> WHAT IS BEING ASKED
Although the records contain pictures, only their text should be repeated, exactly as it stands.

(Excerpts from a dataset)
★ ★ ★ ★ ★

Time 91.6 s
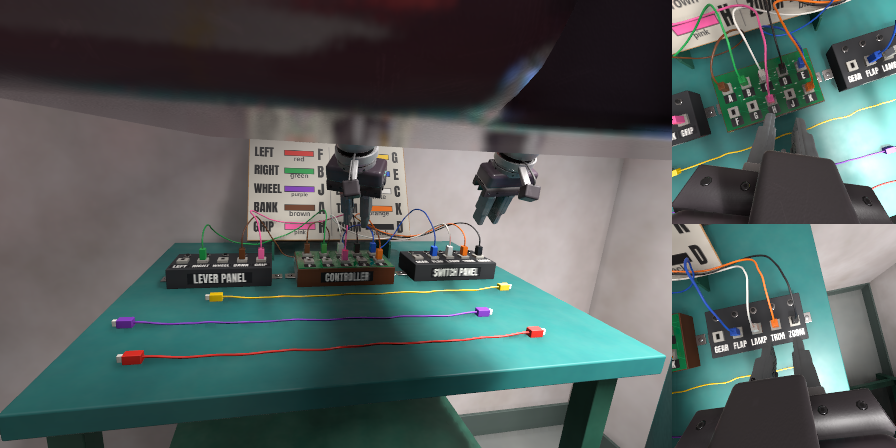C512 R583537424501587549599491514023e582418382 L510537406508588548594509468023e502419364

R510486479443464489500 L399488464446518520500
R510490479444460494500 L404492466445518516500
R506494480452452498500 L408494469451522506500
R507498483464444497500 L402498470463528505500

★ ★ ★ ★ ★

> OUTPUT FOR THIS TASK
Time 91.6 s
C512 R583537424501587549599491514023e582418382 L510537406508588548594509468023e502419364

R510486479443464489500 L399488464446518520500
R510490479444460494500 L404492466445518516500
R506494480452452498500 L408494469451522506500
R507498483464444497500 L402498470463528505500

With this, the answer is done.